Michelin star chef Grant Achatz and Nick Kokonas, the co-creators and masterminds behind the esteemed restaurant Alinea in Chicago, have teamed up with California artist duo Allen and Sarah Hemberger to publish an extraordinary book called The Aviary Cocktail Book.

Michelin star chef Grant Achatz and Nick Kokonas, the co-creators and masterminds behind the esteemed restaurant Alinea in Chicago, have teamed up with California artist duo Allen and Sarah Hemberger to publish an extraordinary book called The Aviary Cocktail Book.

In 2011, Achatz and Kokonas opened an innovative, unconventional cocktail bar called The Aviary on Fulton Market in Chicago. Elevating the approach to complex, cocktail concoctions, they set the bar way higher for everyone else. Every cocktail on the menu is made with precision and a level of detail unlike anything seen before: visually dramatic and breathtaking, serving a little piece of theatre performed tableside. From puffs of smoke to pillows of scent captured and released from ziplock bags, to hand-sculpted, flavored ice cubes, each cocktail is truly a work of art. The duo have since opened The Aviary NYC on the 35th floor of the Mandarin Oriental hotel, where the signature Wake and Bake cocktail comes wrapped up in a bag that when sliced open releases the aroma of an everything bagel.

The Aviary Cocktail Book, pages containing cocktail science

The Aviary Cocktail Book

Photo by The Alinea Group

The classic cookbooks of Thomas Keller and Alain Ducasse, with their beautiful, full-page photos, profoundly influenced Achatz in his formative years as a chef. Having never seen a cocktail book that could compared to the quality and stature of these classics, Achatz wanted to publish a cocktail book that did the industry justice and represented his cocktail creations in the same way. Like everything else Achatz and Kokonas have created, when it came to crafting a cocktail book, they wanted to do things differently and disrupt the status quo of traditional publishing. They choose instead to do everything themselves, and assembled an unusual production team by way of the Hembergers.

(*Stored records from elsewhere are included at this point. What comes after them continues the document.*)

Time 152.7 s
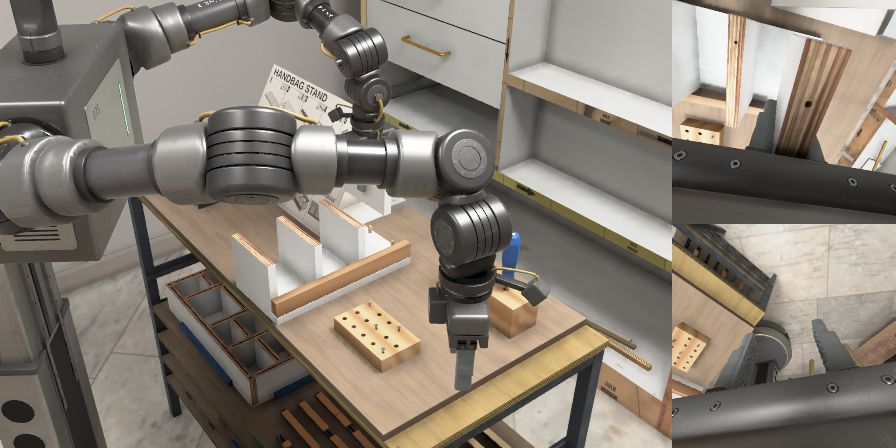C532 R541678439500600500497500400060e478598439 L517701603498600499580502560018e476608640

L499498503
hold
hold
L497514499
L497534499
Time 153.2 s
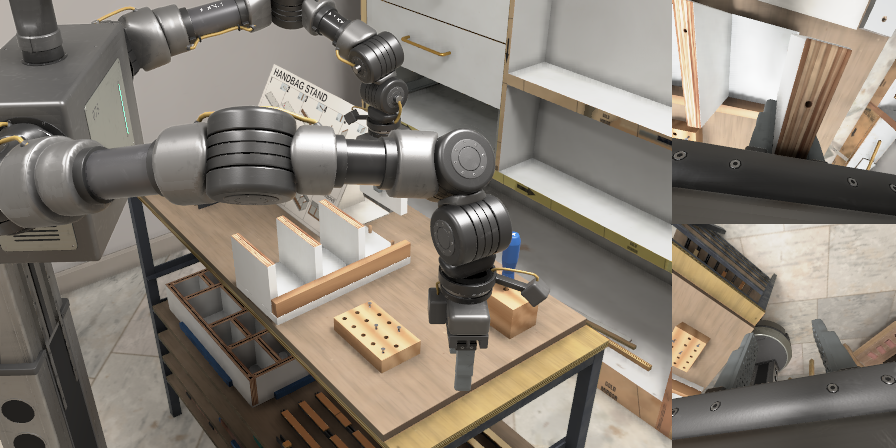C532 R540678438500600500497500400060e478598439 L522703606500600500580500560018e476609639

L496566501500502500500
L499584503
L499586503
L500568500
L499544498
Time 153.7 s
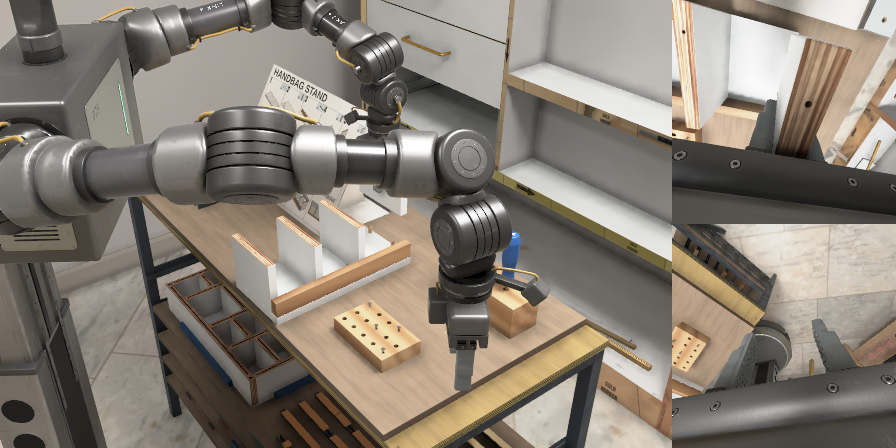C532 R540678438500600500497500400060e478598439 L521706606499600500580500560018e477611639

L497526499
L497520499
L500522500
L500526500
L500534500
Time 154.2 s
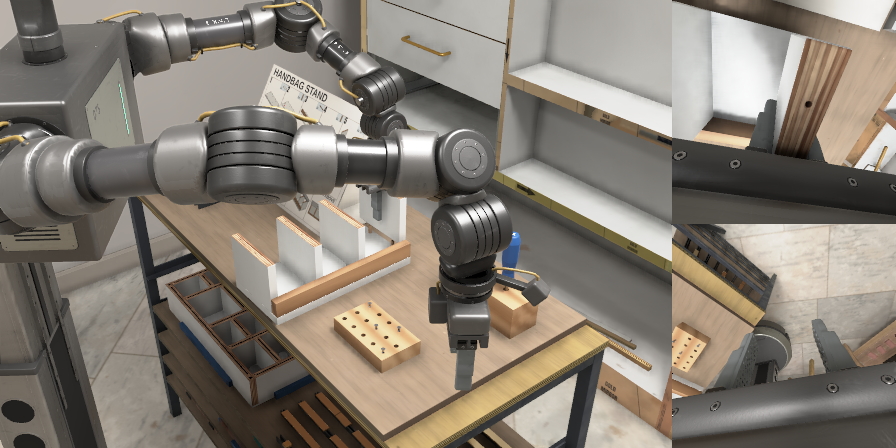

Allen Hemberger, a visual effects artist who has worked on movies like Finding Dory, Avatar and Brave, and his wife, Sarah (also a visual artist), had cooked their way through the Alinea cookbook, and journaled the process, which culminated in their own book called, The Alinea Project. They then sent a copy of their book to Achatz and Kokanas as their way of saying thanks. As Achatz and Kokonas flipped through the book, they realized the Hembergers should be their co-creators for their next project: The Aviary Cocktail Book.

“I wouldn’t say Sarah and I came to this project with a strong creative vision originally,” said Allen. “In fact, during our first meeting with Nick and chef Achatz, we asked them, ‘What do you guys want this book to be?’ They both shrugged and said ‘We don’t know; what do you want it to be?’ It was not a question we were prepared to answer; we simply wanted to work with the incredibly talented staff to create something beautiful.”

In an effort to raise funds for the project, The Alinea Group launched a Kickstarter campaign and raised more than $400,000. Refusing to compromise their vision for the book, the entire project was handled inhouse, from writing and photography to marketing and distribution. “Luckily for Sarah and me, we all found each other and collectively felt this was something we wanted to do together,” said Hemberger. “While I had a fair bit of experience with cooking before, neither Sarah nor myself knew anything about the cocktail world. I could manage a pretty mediocre Old Fashioned, but that’s about it!”

The Aviary Cocktail Book, book on white background

The Aviary Cocktail Book

Photo by The Alinea Group

While most cocktail books are organized by base spirit or ingredient, this approach didn’t make a lot of sense for The Aviary Cocktail Book. The drinks are mostly developed from a culinary perspective, and as such don’t cleanly fit into typical categories. The problem of how to organize the book was one that stumped the team for months, until Kokonas suggested having multiple tables of contents and grouping the drinks around a central mood or concept, rather than by ingredient.

While most cocktail books seem to fall into the “Gentleman’s Guide” bar manual format–with few images and small pages–The Aviary Cocktail Book stayed true to its original inspiration: A big, heavy book filled with beautiful images. “Physical stature aside, the thing I’m most excited about is the balance we struck by slamming together such wildly different perspective,” said Hemberger. “Because of our background exploring the cuisine of Alinea, we have what I think is a unique perspective on how it feels to try to bring high-end cookery to the home kitchen. We viewed it as our job to try to accurately distill the ideas we see in The Aviary kitchen into this book in an understandable and approachable way.”